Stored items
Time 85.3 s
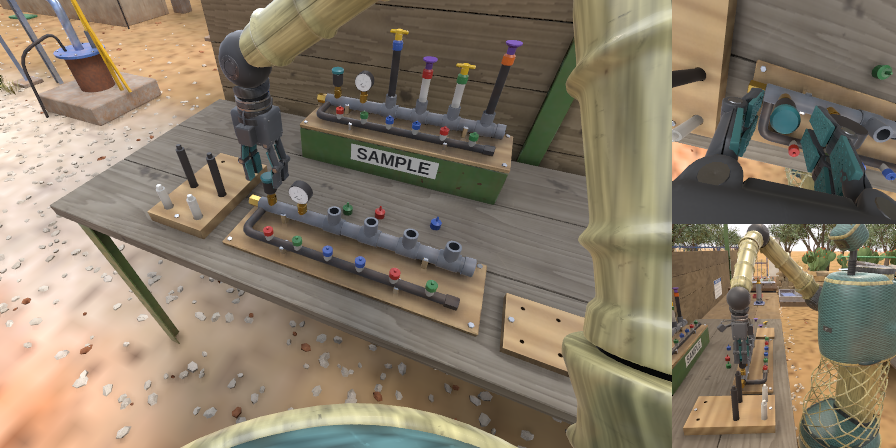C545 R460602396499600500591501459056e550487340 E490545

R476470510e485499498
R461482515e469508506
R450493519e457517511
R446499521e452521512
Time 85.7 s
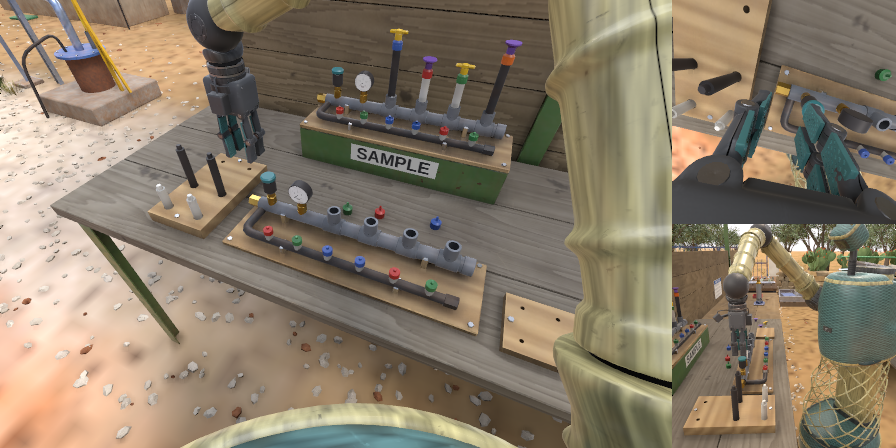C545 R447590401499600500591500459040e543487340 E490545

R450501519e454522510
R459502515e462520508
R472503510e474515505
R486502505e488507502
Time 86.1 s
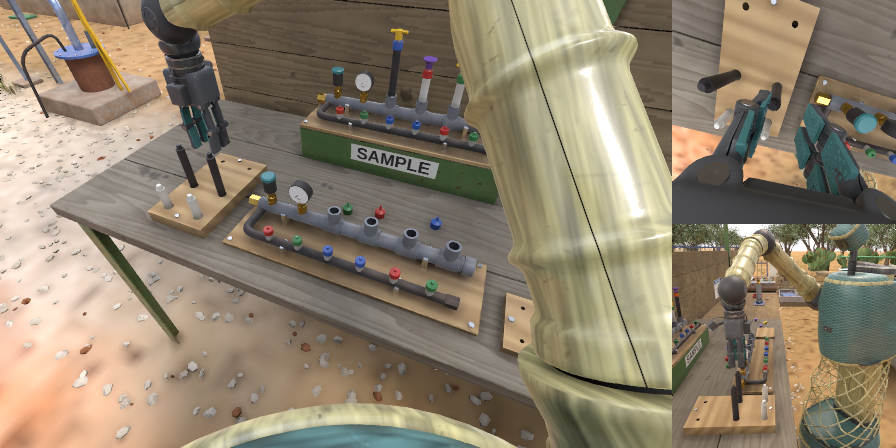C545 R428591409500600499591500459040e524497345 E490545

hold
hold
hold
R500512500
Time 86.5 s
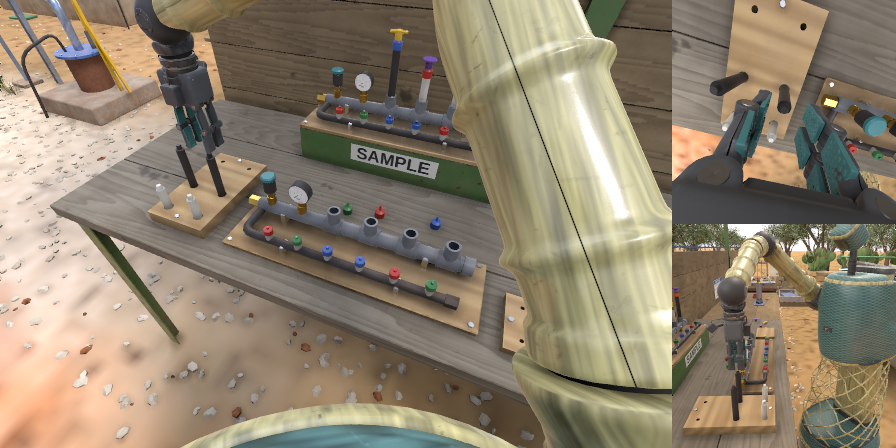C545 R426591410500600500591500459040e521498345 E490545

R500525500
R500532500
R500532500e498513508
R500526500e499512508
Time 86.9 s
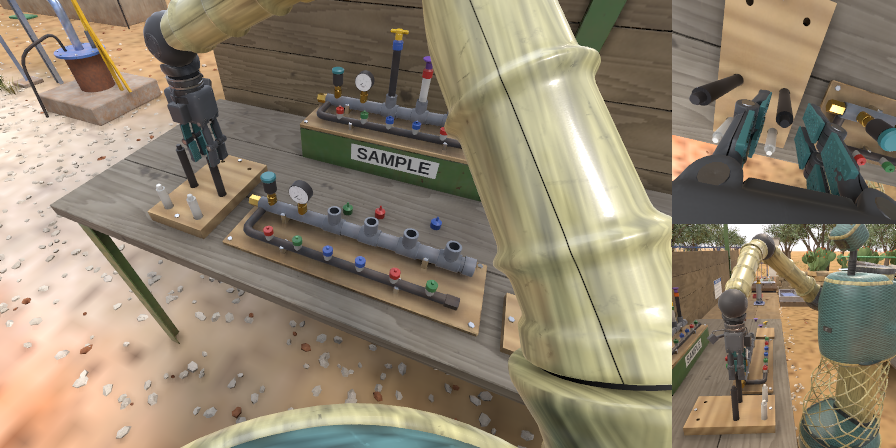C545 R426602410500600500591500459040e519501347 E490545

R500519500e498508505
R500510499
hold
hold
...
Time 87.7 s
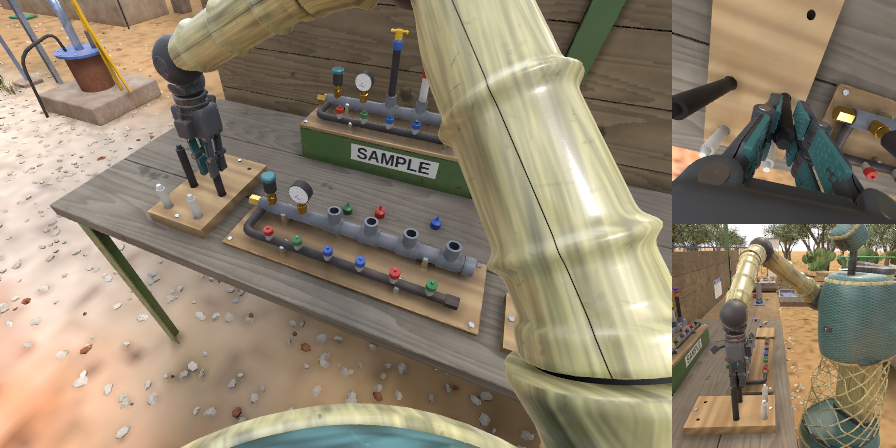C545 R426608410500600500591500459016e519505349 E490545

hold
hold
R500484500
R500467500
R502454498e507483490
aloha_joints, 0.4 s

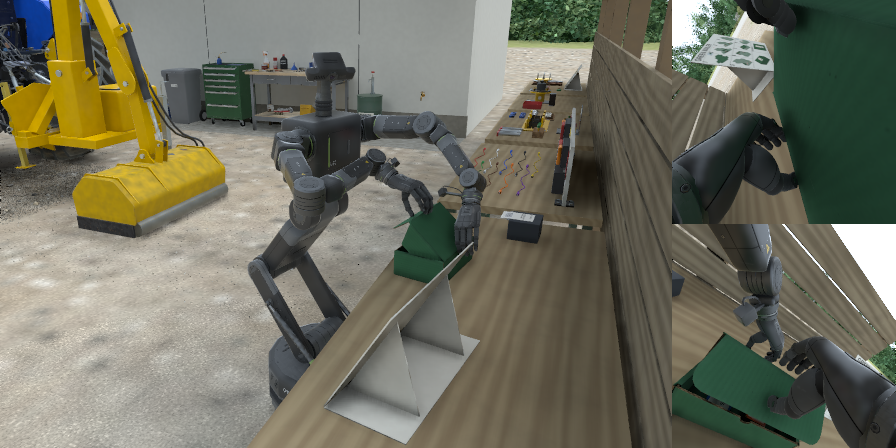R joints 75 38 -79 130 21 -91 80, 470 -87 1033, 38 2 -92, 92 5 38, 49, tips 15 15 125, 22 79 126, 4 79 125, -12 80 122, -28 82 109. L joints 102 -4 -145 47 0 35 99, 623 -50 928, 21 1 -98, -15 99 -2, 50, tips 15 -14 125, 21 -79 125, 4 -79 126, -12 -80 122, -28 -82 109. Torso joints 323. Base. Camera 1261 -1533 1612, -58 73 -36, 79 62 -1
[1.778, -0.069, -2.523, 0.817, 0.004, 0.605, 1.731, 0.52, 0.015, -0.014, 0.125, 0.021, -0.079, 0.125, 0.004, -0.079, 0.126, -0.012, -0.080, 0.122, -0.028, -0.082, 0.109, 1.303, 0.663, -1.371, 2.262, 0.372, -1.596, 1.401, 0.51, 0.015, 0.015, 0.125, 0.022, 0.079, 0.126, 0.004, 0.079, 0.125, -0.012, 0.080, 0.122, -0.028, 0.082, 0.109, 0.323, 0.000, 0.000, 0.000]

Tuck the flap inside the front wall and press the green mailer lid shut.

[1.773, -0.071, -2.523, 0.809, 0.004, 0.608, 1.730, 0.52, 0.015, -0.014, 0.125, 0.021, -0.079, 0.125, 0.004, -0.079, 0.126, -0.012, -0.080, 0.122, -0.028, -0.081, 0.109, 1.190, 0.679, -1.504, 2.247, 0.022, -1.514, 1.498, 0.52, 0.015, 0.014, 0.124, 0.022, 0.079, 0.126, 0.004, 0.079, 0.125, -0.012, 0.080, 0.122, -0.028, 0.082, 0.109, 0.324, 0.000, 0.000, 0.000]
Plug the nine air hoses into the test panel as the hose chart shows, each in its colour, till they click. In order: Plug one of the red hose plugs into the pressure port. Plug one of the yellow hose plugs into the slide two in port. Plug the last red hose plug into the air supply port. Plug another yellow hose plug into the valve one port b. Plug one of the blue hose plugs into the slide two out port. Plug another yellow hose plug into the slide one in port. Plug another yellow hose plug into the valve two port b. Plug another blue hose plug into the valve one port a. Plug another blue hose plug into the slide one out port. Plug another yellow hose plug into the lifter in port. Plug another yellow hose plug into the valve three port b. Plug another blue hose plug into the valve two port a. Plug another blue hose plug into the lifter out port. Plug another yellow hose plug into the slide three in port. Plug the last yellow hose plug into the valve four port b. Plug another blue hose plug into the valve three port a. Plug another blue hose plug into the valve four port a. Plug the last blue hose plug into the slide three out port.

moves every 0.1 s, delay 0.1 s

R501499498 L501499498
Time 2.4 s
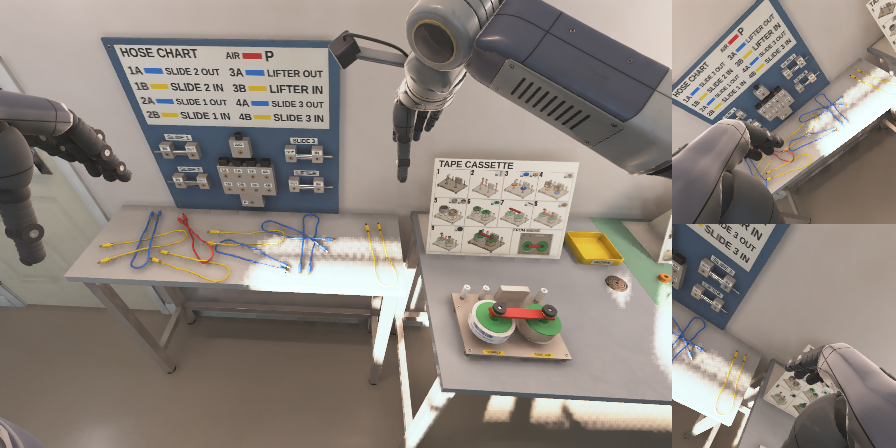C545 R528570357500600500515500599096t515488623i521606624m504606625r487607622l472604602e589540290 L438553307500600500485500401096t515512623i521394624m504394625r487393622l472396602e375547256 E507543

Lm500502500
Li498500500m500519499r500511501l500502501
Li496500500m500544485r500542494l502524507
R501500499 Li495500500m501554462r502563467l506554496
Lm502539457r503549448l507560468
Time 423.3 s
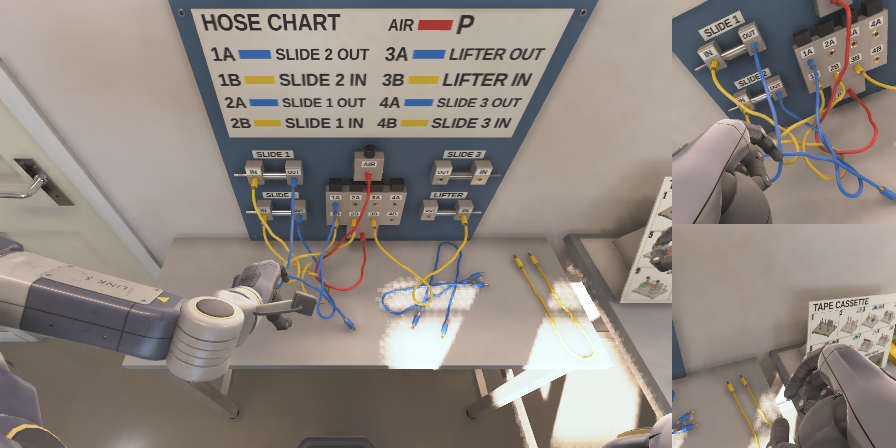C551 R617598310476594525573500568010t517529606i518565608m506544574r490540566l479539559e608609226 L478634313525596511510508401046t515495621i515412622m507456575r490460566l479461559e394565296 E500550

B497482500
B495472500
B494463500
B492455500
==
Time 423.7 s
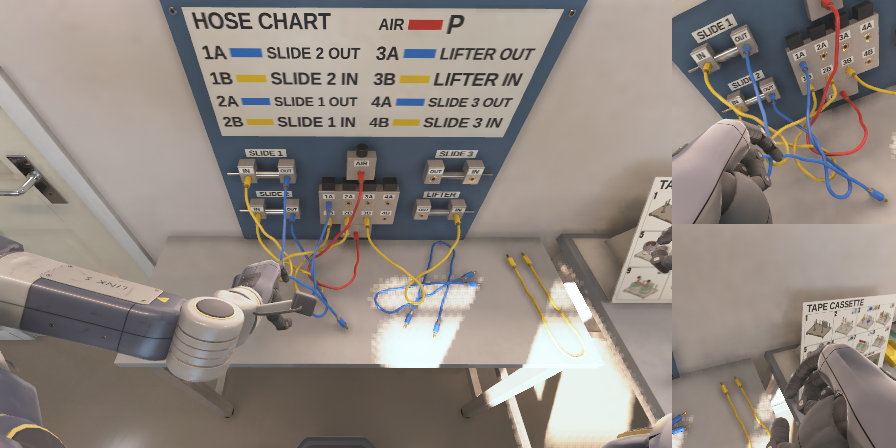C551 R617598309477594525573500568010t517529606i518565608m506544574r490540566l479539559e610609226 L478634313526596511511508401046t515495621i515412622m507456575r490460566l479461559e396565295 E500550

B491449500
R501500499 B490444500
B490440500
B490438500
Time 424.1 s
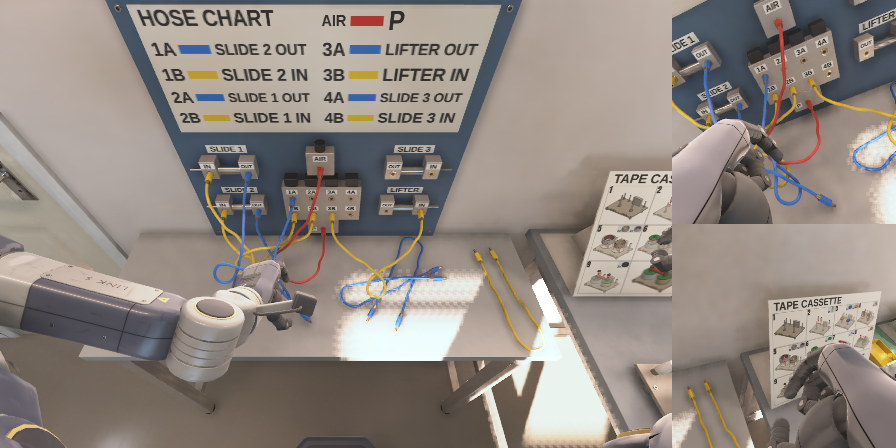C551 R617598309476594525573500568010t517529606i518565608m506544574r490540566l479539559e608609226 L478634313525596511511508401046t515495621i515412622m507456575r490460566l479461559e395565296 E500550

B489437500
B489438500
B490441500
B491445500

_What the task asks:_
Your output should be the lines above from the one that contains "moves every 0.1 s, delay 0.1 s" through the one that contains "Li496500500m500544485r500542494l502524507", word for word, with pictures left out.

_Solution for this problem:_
moves every 0.1 s, delay 0.1 s

R501499498 L501499498
Time 2.4 s
C545 R528570357500600500515500599096t515488623i521606624m504606625r487607622l472604602e589540290 L438553307500600500485500401096t515512623i521394624m504394625r487393622l472396602e375547256 E507543

Lm500502500
Li498500500m500519499r500511501l500502501
Li496500500m500544485r500542494l502524507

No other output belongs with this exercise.